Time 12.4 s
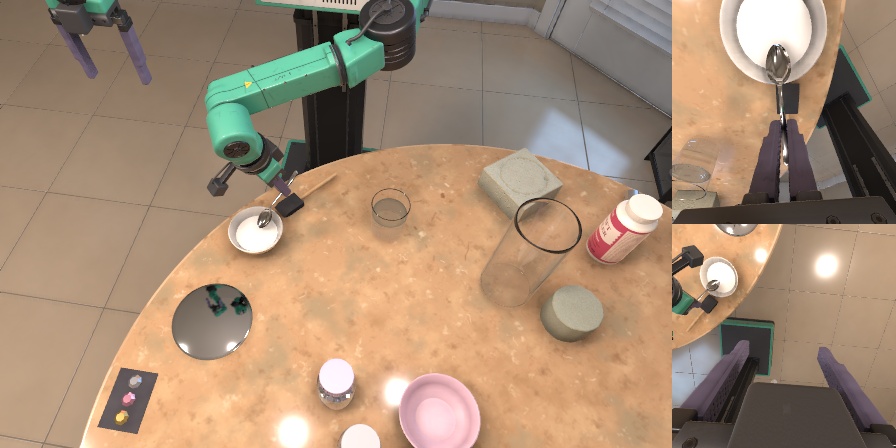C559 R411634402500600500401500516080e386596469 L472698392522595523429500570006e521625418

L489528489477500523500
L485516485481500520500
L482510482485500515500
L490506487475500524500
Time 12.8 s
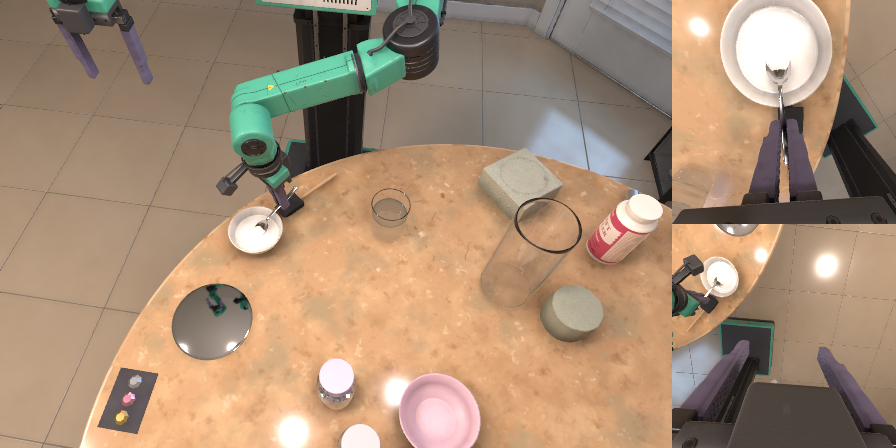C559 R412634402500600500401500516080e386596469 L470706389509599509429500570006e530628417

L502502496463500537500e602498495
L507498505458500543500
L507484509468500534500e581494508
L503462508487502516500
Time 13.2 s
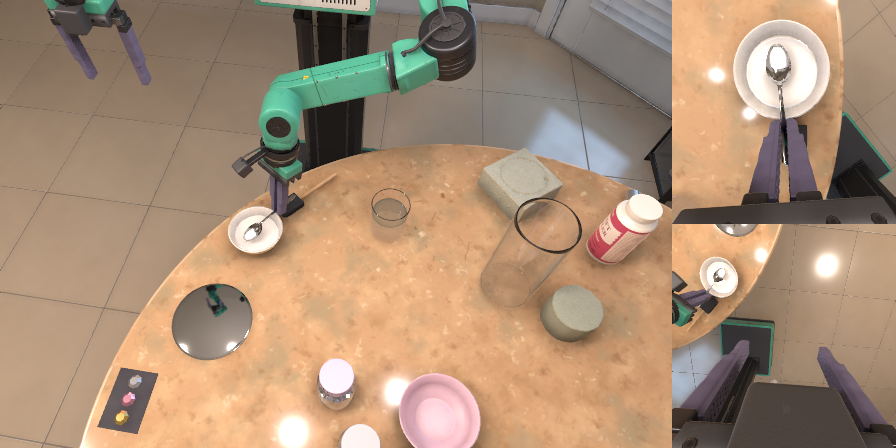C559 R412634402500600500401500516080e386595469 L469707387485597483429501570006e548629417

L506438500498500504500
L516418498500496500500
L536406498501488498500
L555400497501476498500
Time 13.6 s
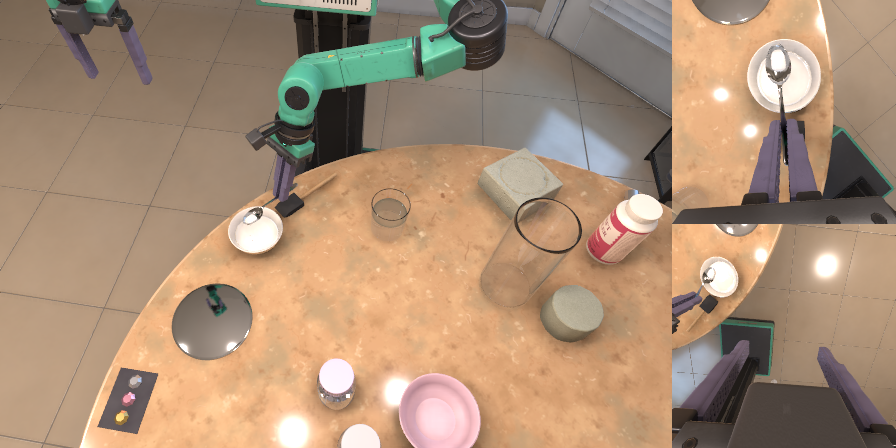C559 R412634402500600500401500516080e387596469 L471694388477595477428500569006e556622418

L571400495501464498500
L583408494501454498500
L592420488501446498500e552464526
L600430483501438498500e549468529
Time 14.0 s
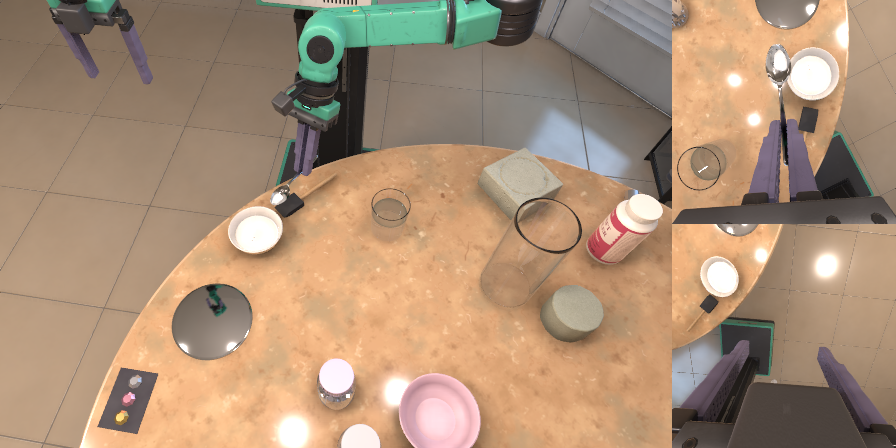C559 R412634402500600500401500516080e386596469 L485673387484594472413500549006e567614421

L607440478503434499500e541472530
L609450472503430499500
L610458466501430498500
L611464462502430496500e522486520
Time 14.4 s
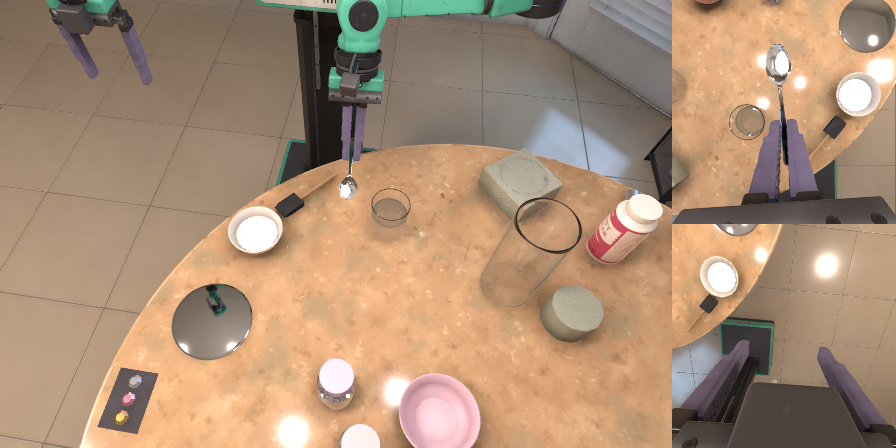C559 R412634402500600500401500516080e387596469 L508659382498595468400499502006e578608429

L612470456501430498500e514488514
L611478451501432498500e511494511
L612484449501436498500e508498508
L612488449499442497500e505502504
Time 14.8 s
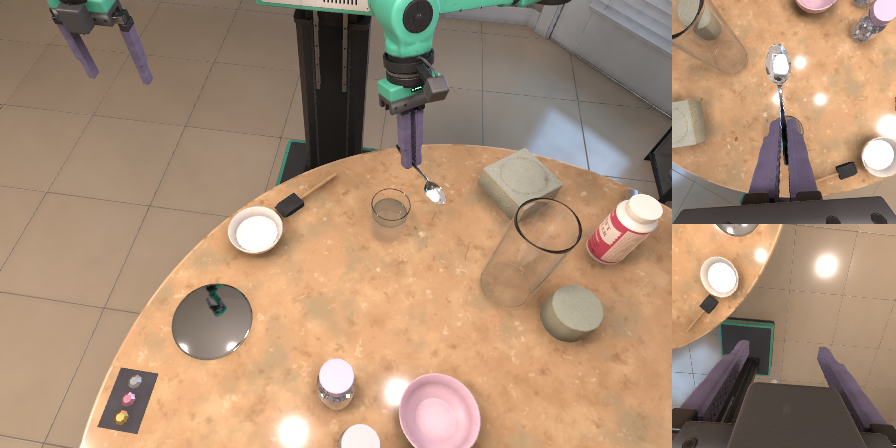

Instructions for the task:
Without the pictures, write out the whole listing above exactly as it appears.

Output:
Time 12.4 s
C559 R411634402500600500401500516080e386596469 L472698392522595523429500570006e521625418

L489528489477500523500
L485516485481500520500
L482510482485500515500
L490506487475500524500
Time 12.8 s
C559 R412634402500600500401500516080e386596469 L470706389509599509429500570006e530628417

L502502496463500537500e602498495
L507498505458500543500
L507484509468500534500e581494508
L503462508487502516500
Time 13.2 s
C559 R412634402500600500401500516080e386595469 L469707387485597483429501570006e548629417

L506438500498500504500
L516418498500496500500
L536406498501488498500
L555400497501476498500
Time 13.6 s
C559 R412634402500600500401500516080e387596469 L471694388477595477428500569006e556622418

L571400495501464498500
L583408494501454498500
L592420488501446498500e552464526
L600430483501438498500e549468529
Time 14.0 s
C559 R412634402500600500401500516080e386596469 L485673387484594472413500549006e567614421

L607440478503434499500e541472530
L609450472503430499500
L610458466501430498500
L611464462502430496500e522486520
Time 14.4 s
C559 R412634402500600500401500516080e387596469 L508659382498595468400499502006e578608429

L612470456501430498500e514488514
L611478451501432498500e511494511
L612484449501436498500e508498508
L612488449499442497500e505502504
Time 14.8 s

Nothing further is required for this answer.